HomeUncategorizedExploring viable options for perennial issues

Exploring viable options for perennial issues

Taking a sabbatical from his role as Head of the Department of Management Studies in IIT, Madras, L.S. Ganesh is currently doing what he loves the most – social enterprising.

Away from the institution he is associated with for the last three decades, he is contributing his academic expertise to the management of a rural college located at Pollachi. “It’s an arts and commerce college with strength of 3,000 students. Majority of the students here are first generation learners,” he says, informing that he is scheduled to return to IIT-Madras this May.

Known to be an educator who likes to do things differently to make classroom teaching interesting for students, Prof. Ganesh is ambitious and persistent, eager to tackle major social issues by offering new ideas for wide-range change.

Academic Mentoring

“We need intellectuals to develop multiple perspectives. The Government should think of establishing a National Academic Mentoring Network to identify best academicians from best institutions to produce good intellectuals,” he says.
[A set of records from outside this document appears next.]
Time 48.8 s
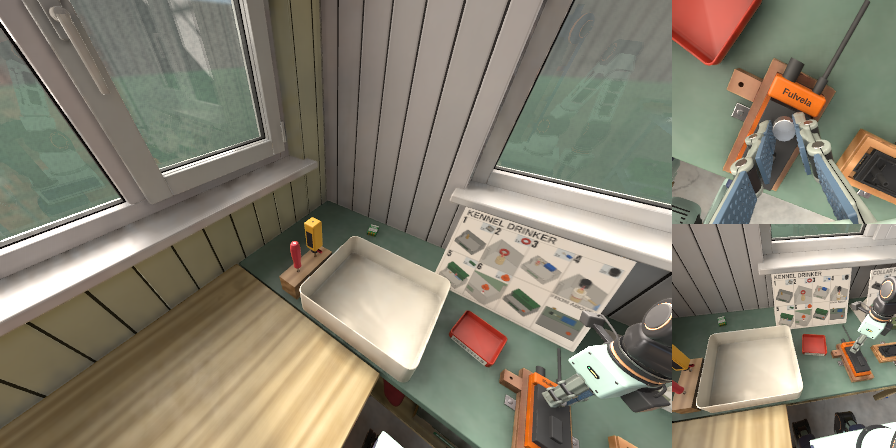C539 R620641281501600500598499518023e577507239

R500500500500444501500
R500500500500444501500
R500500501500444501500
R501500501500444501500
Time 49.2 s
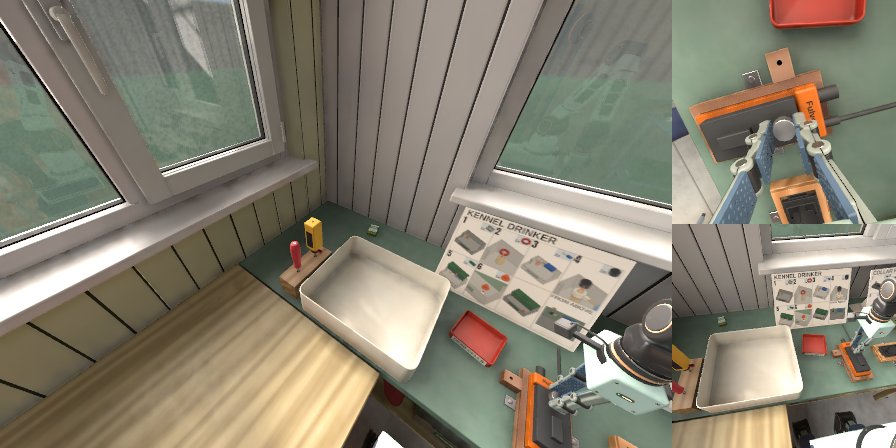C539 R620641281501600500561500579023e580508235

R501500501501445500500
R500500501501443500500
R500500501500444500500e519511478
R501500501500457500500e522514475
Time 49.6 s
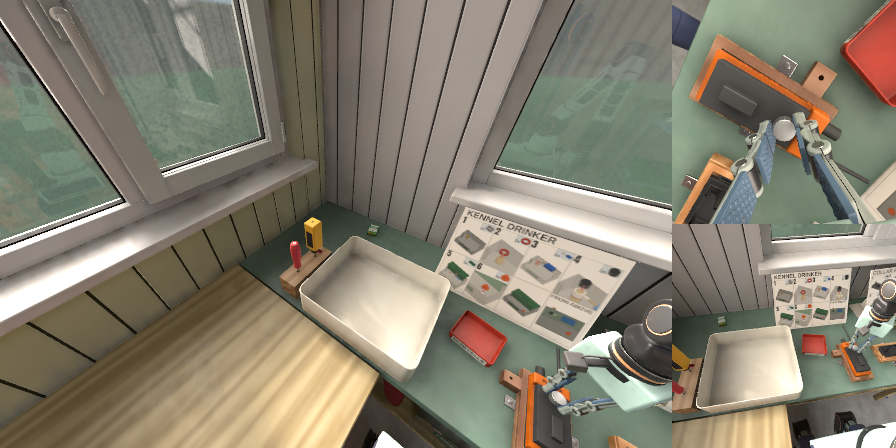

At Pollachi, Prof. Ganesh helped the management upgrade, forge network with professional bodies and other factors. “It’s an absolutely thrilling experience; coming face-to-face with challenges. I can see that youngsters have a sense of strength but they do not have proper direction to channelize that strength. It’s a huge opportunity we are failing to tap into. It’s time we upped the ante,” he says with a sense of immediacy.
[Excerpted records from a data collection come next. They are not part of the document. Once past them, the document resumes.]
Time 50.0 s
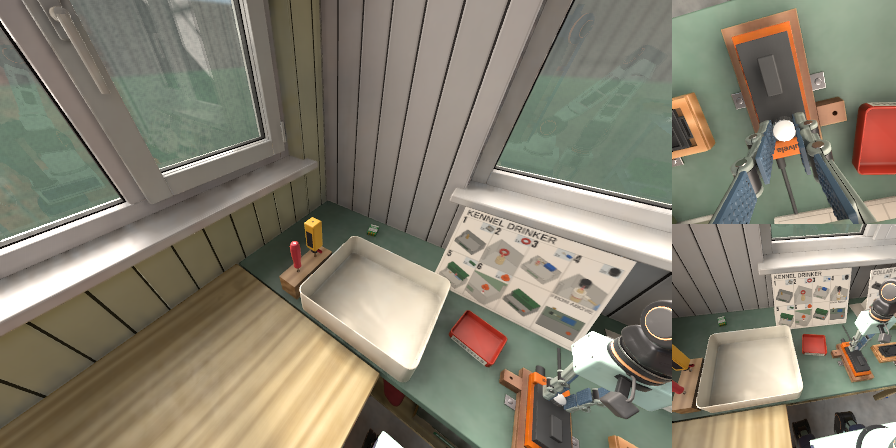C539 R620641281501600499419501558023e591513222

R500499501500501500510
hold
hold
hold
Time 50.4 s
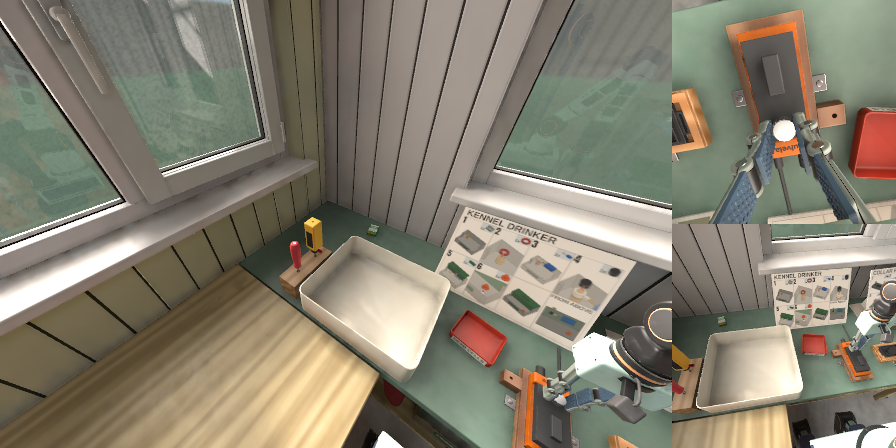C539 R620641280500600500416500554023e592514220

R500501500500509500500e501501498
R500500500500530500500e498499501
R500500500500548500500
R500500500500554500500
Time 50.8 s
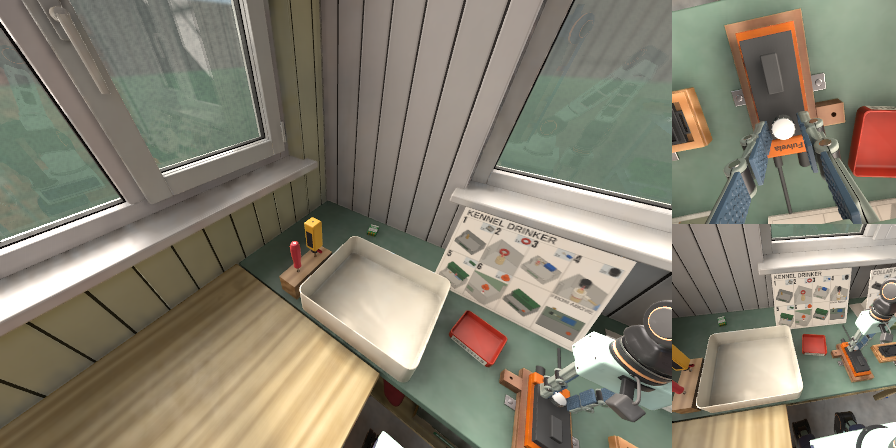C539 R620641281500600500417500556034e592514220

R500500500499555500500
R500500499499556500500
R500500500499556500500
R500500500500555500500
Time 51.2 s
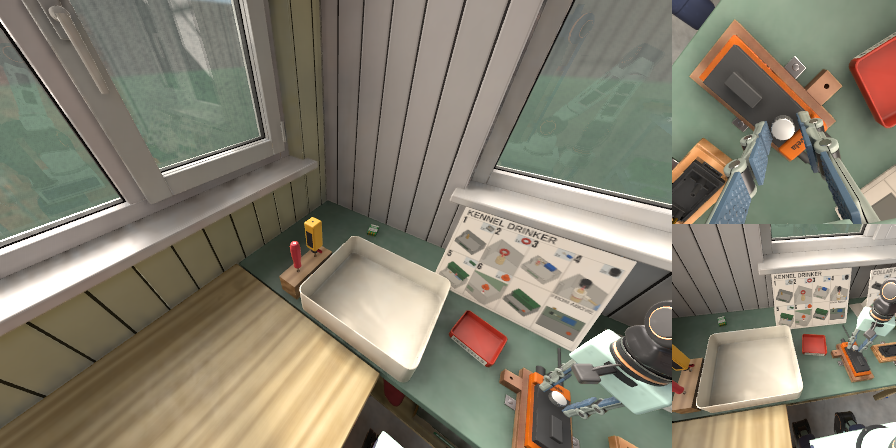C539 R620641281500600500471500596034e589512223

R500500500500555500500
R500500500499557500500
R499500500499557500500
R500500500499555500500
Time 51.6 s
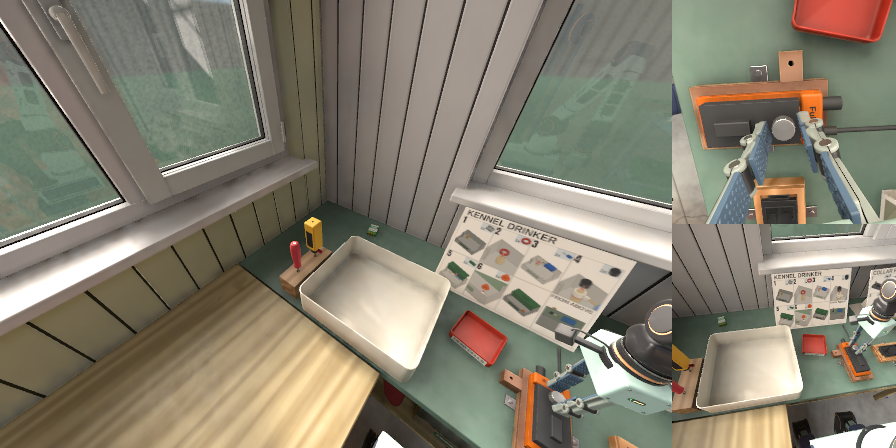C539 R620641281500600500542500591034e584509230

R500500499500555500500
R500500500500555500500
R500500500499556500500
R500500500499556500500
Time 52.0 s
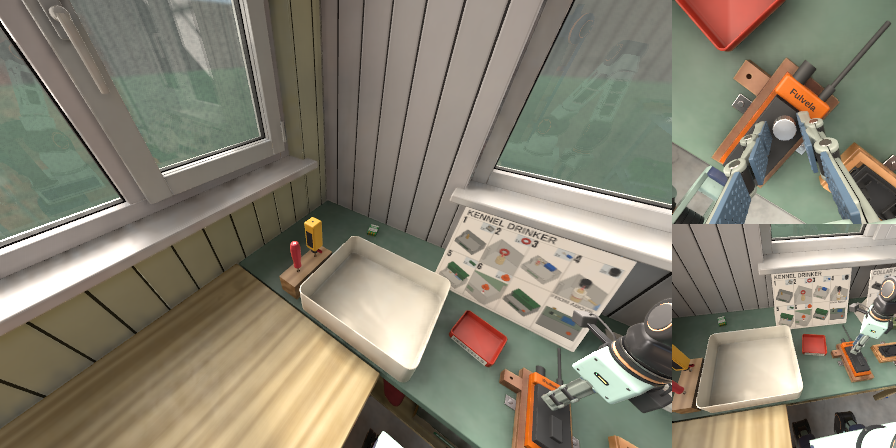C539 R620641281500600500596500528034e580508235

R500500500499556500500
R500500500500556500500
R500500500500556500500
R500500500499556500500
Technology, poverty co-exist

“Today we have technology making rapid strides and yet we see co-existence of extreme poverty. I don’t think a nation like ours should suffer from poverty,” he mumbles.

Prof. Ganesh has strong reservations about Governments doling out freebies to create vote banks. “When we give something free, it is violative of one’s dignity.
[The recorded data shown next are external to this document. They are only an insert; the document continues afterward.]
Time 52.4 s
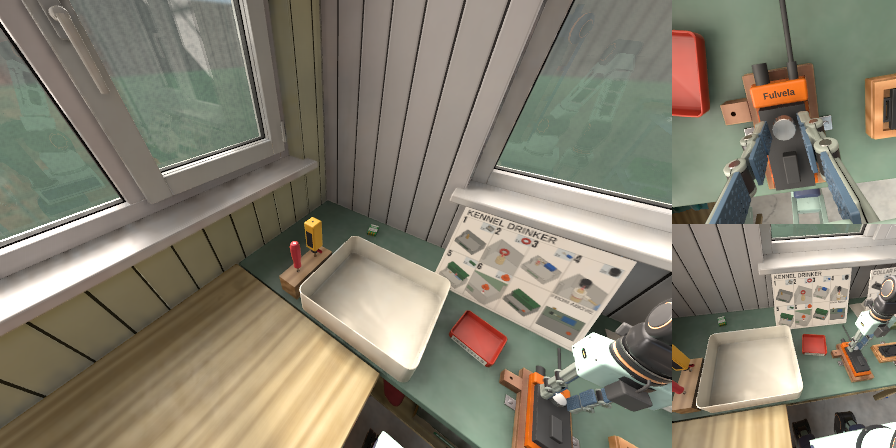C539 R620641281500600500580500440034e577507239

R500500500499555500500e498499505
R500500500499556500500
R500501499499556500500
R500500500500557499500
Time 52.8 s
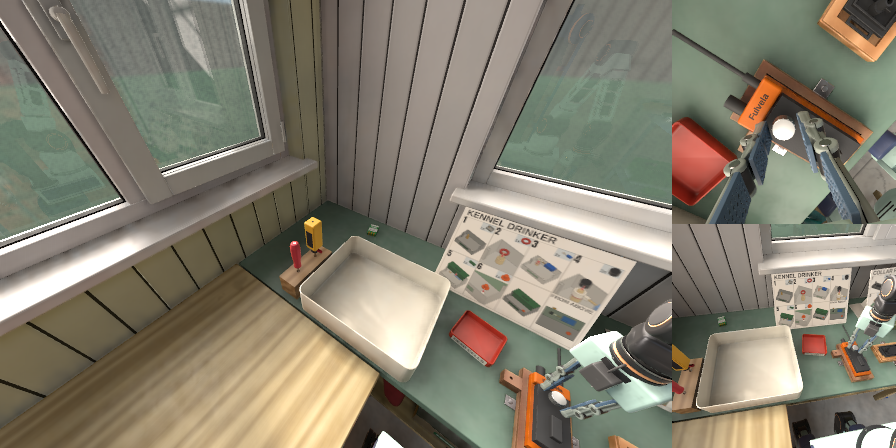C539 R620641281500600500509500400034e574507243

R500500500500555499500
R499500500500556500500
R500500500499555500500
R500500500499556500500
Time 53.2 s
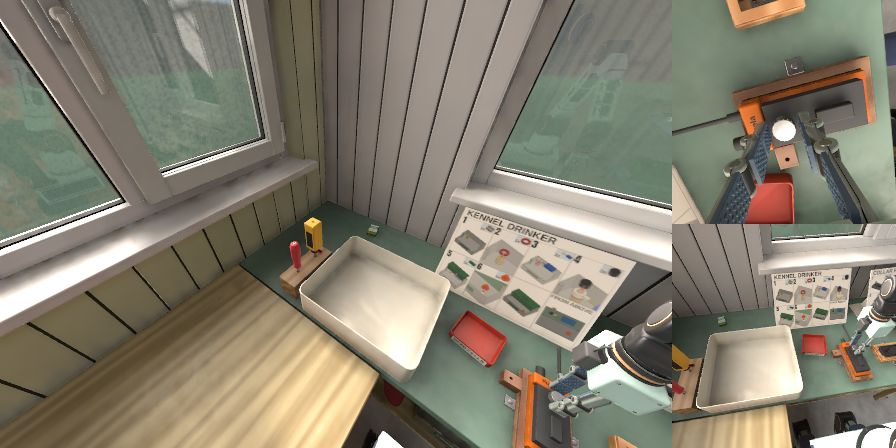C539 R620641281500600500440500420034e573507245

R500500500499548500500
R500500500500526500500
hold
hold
Listing out the several disturbing problems, he points to the dismal agriculture scenario. “The whole system of producing, storing and processing the farm produce needs to be strengthened. Desperation is driving farmers to suicides. We are staring at a very serious water crisis. Intellectualism is the need of the hour,” he maintains.

Youth Entrepreneurship

Youth of the country, he says, has the key. Promoting student-led entrepreneurship, perhaps, would help. Start-up culture is gaining momentum and there’s a shift in the way people now view them. There is a clear sense of hope. Along with youth participation, one must make sure that venture capital and equity must also rise. The policy-making bodies are also supportive, he says.

As a whole, the eco system has begun to flourish and India has a large internal market, he points out, adding: “Many of these youngsters can look at the prospects of leading a comfortable life. Perhaps, if we work very consciously, we can create a very robust eco system of youth entrepreneurship.”